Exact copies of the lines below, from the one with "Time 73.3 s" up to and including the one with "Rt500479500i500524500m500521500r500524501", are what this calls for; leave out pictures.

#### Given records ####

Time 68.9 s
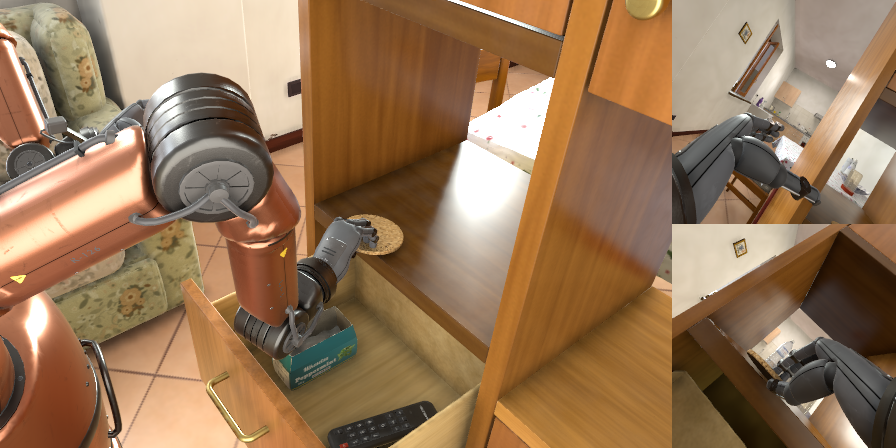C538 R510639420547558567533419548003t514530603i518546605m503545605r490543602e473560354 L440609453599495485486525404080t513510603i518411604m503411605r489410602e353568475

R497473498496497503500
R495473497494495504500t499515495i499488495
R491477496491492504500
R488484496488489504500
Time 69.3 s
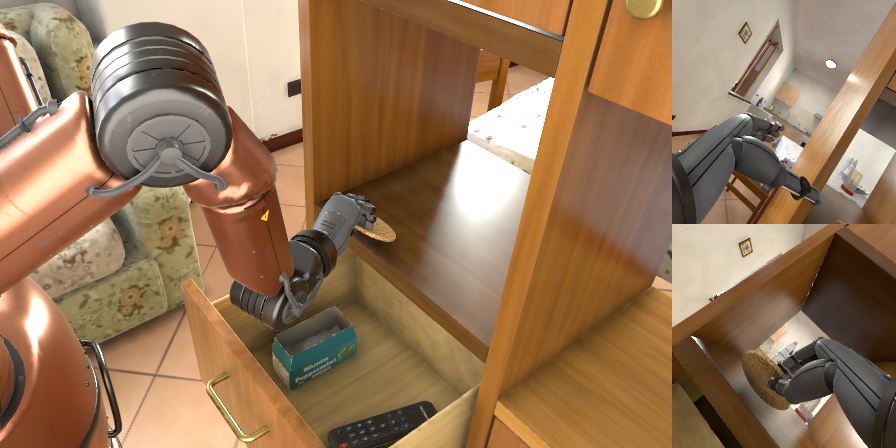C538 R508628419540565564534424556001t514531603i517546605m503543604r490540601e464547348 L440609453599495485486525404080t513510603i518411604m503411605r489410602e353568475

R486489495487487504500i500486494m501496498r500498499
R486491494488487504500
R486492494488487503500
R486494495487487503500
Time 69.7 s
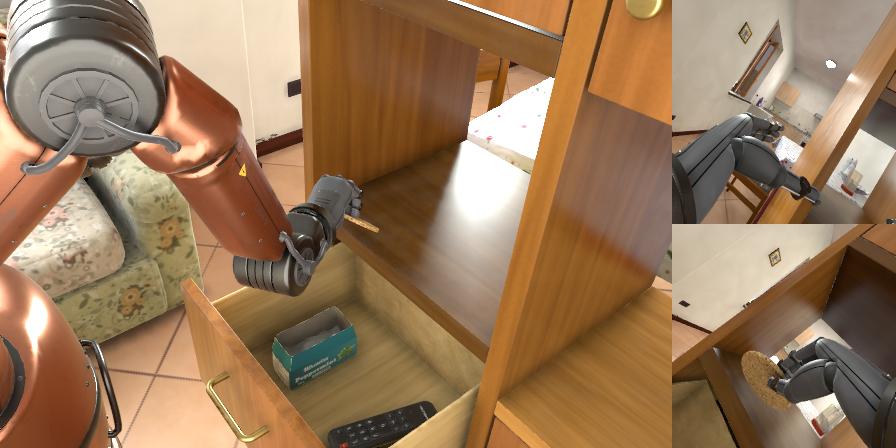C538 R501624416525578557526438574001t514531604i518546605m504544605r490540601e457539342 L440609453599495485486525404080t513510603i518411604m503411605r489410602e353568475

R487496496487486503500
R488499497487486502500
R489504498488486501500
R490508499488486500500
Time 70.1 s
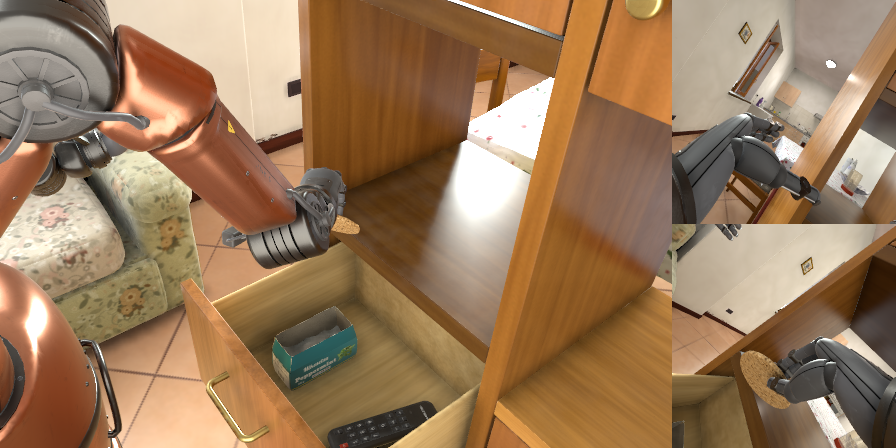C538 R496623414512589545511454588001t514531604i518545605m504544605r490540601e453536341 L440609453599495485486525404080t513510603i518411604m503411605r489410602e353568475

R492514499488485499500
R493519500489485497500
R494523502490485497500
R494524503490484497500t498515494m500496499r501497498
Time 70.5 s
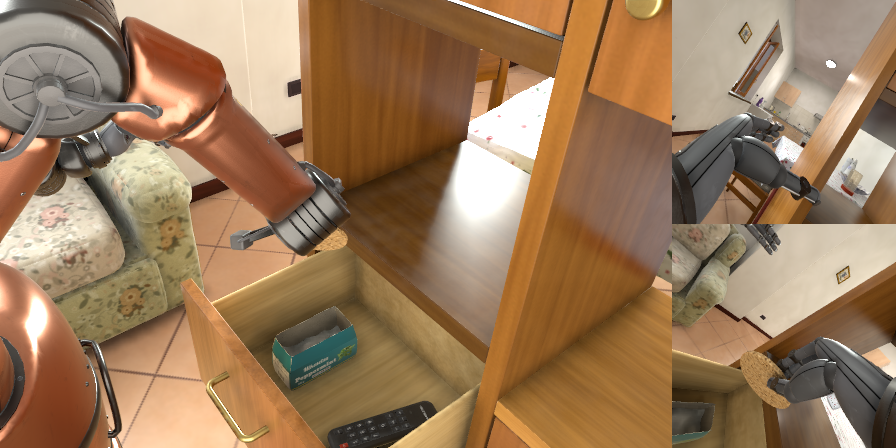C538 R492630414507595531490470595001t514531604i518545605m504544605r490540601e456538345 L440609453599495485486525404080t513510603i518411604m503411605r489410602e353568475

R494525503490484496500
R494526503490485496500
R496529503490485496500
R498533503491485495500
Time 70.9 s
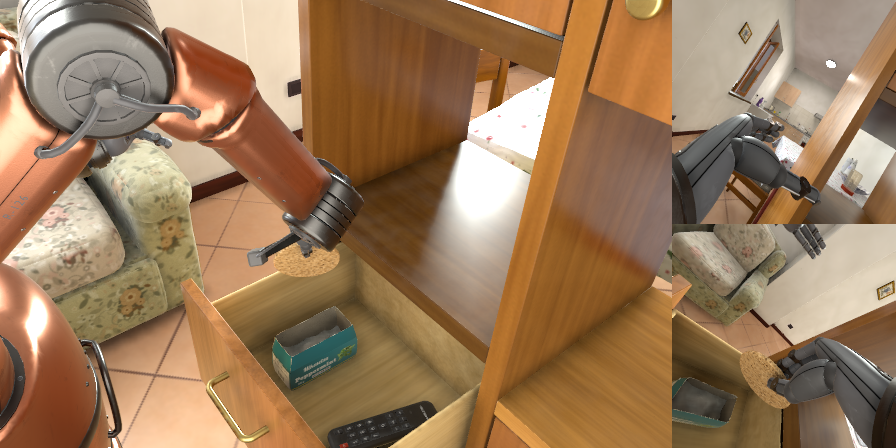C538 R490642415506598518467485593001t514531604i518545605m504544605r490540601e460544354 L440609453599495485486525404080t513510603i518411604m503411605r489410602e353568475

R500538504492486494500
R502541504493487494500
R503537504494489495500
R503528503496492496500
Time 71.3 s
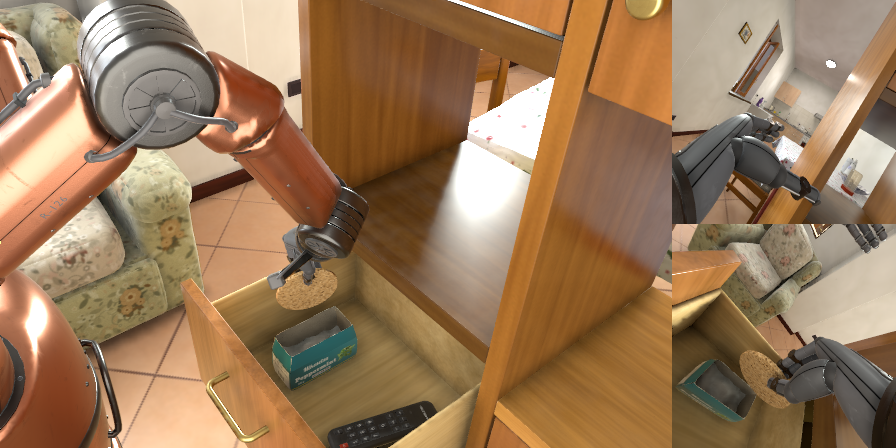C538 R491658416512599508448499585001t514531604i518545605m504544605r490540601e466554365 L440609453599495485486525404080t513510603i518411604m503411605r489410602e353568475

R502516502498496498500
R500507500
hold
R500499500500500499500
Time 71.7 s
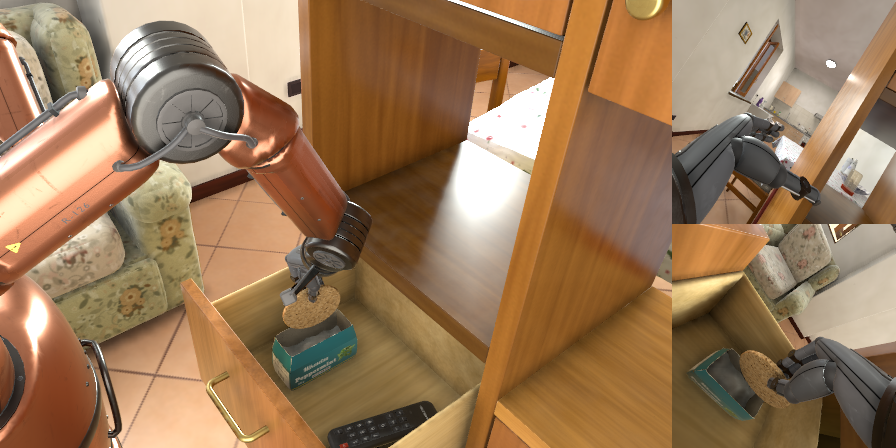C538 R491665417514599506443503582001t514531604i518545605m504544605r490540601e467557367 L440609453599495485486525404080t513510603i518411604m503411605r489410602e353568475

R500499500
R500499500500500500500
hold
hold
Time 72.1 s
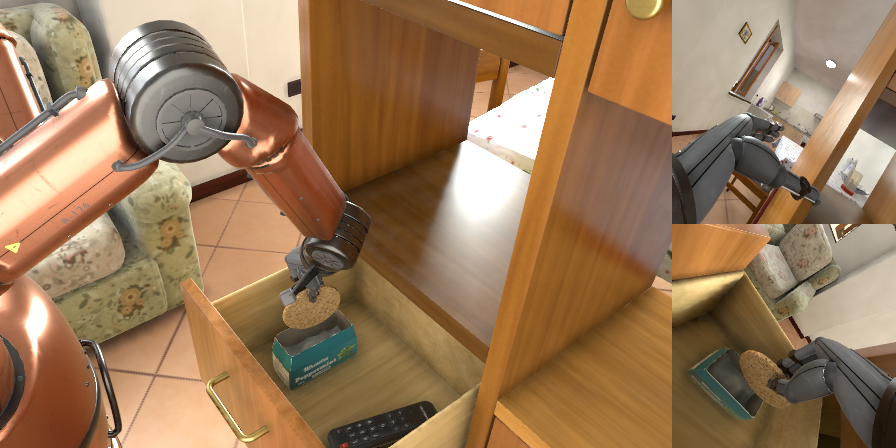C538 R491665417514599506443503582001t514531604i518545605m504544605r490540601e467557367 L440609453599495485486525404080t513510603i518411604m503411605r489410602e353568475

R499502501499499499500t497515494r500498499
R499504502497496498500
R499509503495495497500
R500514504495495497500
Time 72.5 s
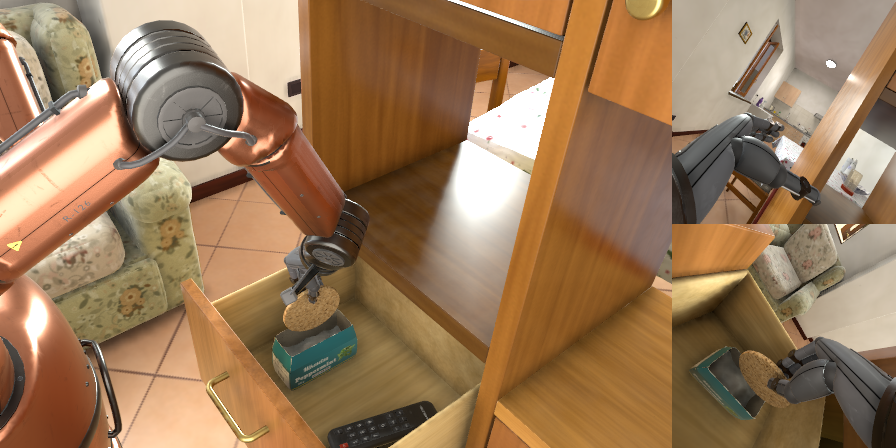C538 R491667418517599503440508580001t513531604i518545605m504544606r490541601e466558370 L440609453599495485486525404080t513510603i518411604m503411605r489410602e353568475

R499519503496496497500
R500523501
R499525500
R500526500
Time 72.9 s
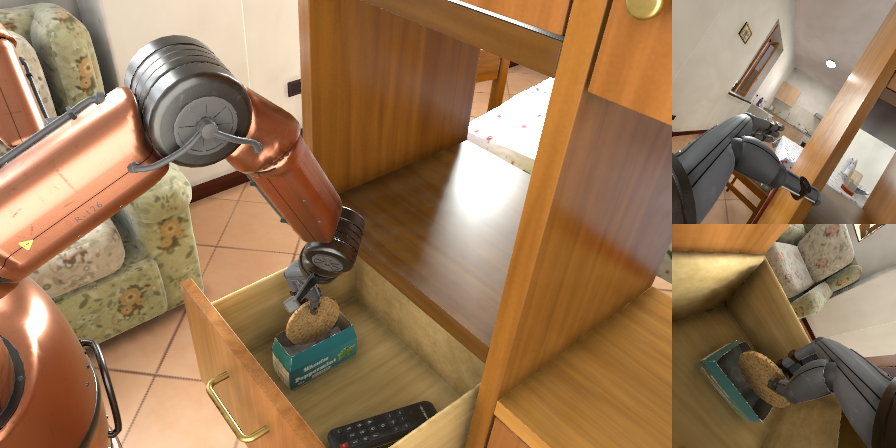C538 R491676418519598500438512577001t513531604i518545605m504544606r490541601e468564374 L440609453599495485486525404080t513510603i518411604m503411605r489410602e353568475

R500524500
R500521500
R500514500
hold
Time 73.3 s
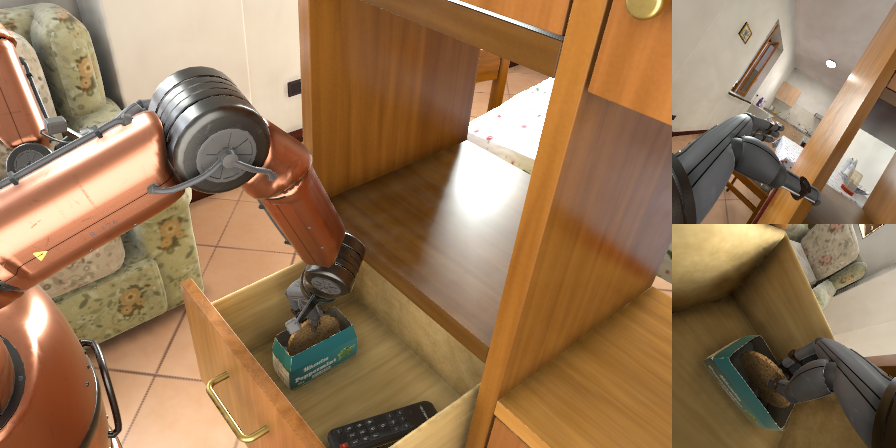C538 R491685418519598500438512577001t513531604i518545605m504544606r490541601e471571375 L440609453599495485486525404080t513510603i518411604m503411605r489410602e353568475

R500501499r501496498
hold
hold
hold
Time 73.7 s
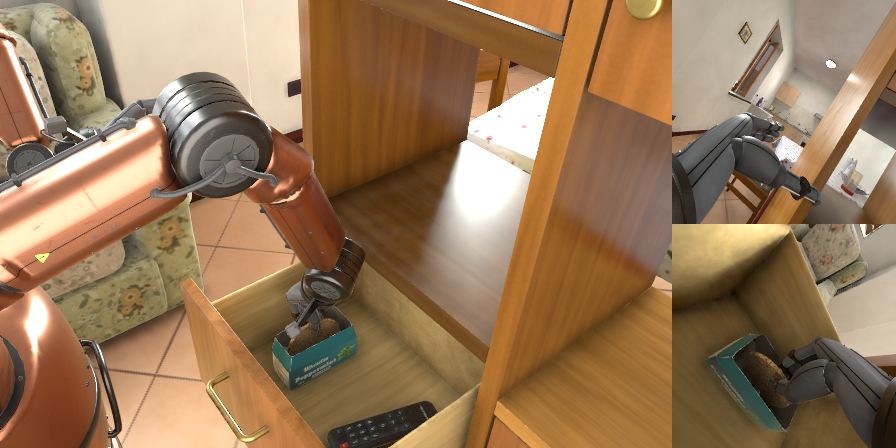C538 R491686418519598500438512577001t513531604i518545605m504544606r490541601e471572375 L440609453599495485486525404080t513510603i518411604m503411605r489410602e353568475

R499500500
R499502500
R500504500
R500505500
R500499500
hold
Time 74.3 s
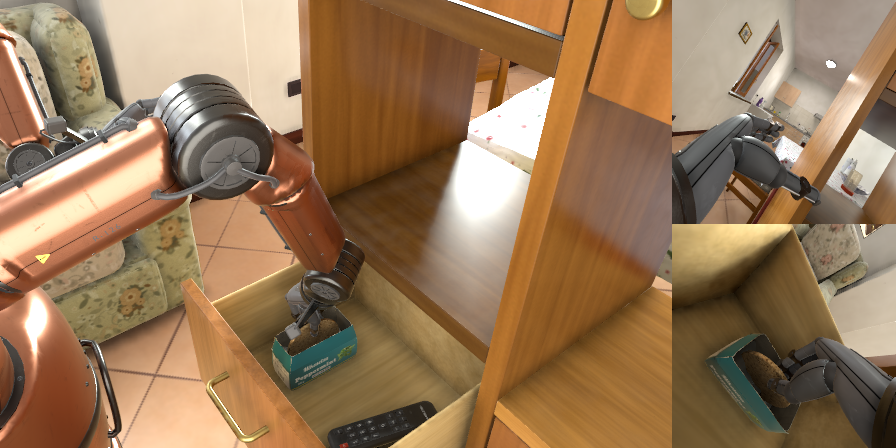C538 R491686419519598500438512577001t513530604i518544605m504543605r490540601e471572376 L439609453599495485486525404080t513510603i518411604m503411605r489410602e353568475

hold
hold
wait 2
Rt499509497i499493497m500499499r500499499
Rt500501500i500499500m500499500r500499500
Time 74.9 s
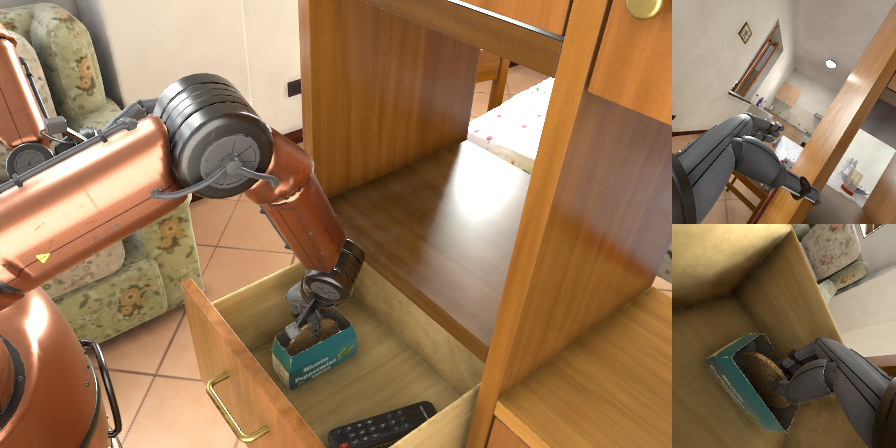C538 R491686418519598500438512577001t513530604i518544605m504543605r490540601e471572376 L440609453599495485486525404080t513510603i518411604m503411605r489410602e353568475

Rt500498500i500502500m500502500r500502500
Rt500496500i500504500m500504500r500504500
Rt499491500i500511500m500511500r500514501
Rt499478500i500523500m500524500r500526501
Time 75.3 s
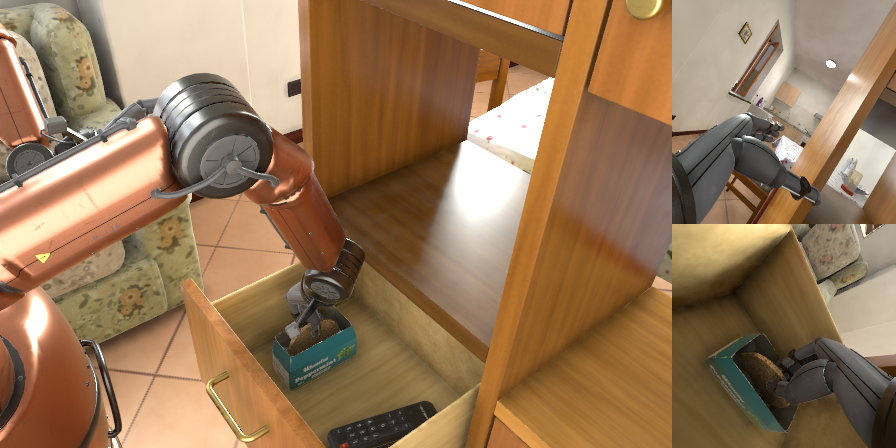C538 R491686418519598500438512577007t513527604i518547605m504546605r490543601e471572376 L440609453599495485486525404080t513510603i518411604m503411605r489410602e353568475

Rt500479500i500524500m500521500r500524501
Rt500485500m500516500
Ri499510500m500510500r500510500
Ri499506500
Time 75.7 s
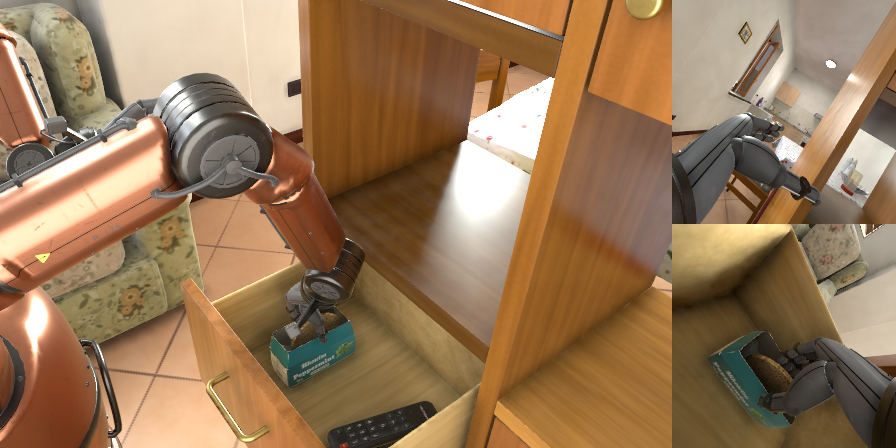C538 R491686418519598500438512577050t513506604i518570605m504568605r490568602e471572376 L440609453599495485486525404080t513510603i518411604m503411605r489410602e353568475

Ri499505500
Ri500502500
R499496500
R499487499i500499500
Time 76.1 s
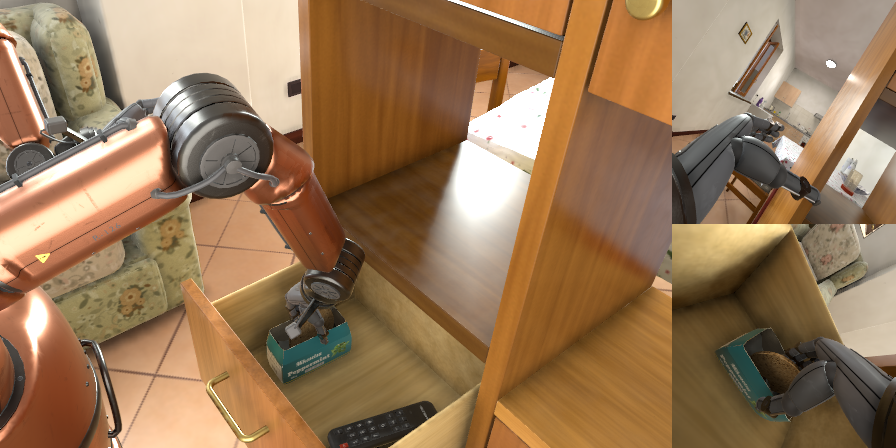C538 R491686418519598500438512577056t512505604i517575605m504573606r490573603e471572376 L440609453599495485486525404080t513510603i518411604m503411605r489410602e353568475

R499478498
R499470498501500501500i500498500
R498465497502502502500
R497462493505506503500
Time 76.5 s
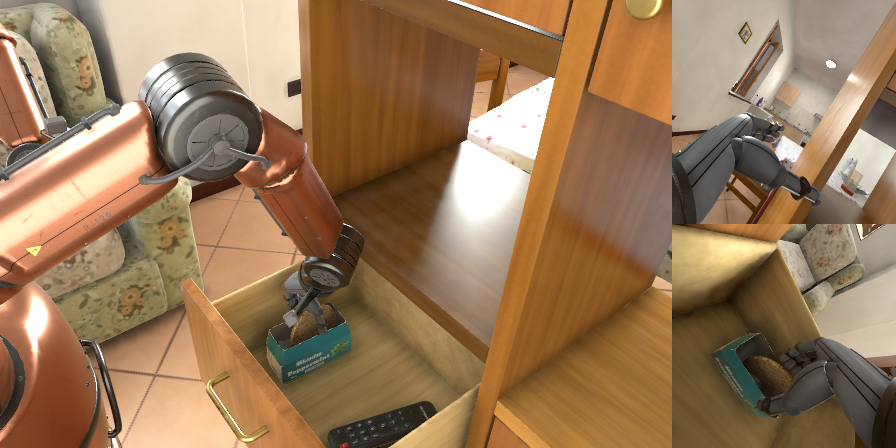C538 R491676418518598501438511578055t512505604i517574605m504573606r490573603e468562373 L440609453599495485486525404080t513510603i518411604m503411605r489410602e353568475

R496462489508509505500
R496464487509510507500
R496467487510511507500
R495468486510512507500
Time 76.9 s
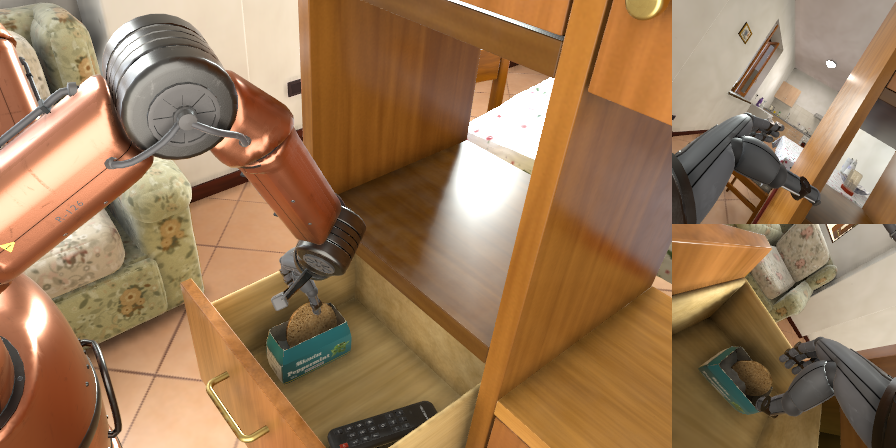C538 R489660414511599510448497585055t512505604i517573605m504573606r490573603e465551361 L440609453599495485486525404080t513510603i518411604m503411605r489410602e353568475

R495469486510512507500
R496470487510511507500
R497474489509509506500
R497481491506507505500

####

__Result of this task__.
Time 73.3 s
C538 R491685418519598500438512577001t513531604i518545605m504544606r490541601e471571375 L440609453599495485486525404080t513510603i518411604m503411605r489410602e353568475

R500501499r501496498
hold
hold
hold
Time 73.7 s
C538 R491686418519598500438512577001t513531604i518545605m504544606r490541601e471572375 L440609453599495485486525404080t513510603i518411604m503411605r489410602e353568475

R499500500
R499502500
R500504500
R500505500
R500499500
hold
Time 74.3 s
C538 R491686419519598500438512577001t513530604i518544605m504543605r490540601e471572376 L439609453599495485486525404080t513510603i518411604m503411605r489410602e353568475

hold
hold
wait 2
Rt499509497i499493497m500499499r500499499
Rt500501500i500499500m500499500r500499500
Time 74.9 s
C538 R491686418519598500438512577001t513530604i518544605m504543605r490540601e471572376 L440609453599495485486525404080t513510603i518411604m503411605r489410602e353568475

Rt500498500i500502500m500502500r500502500
Rt500496500i500504500m500504500r500504500
Rt499491500i500511500m500511500r500514501
Rt499478500i500523500m500524500r500526501
Time 75.3 s
C538 R491686418519598500438512577007t513527604i518547605m504546605r490543601e471572376 L440609453599495485486525404080t513510603i518411604m503411605r489410602e353568475

Rt500479500i500524500m500521500r500524501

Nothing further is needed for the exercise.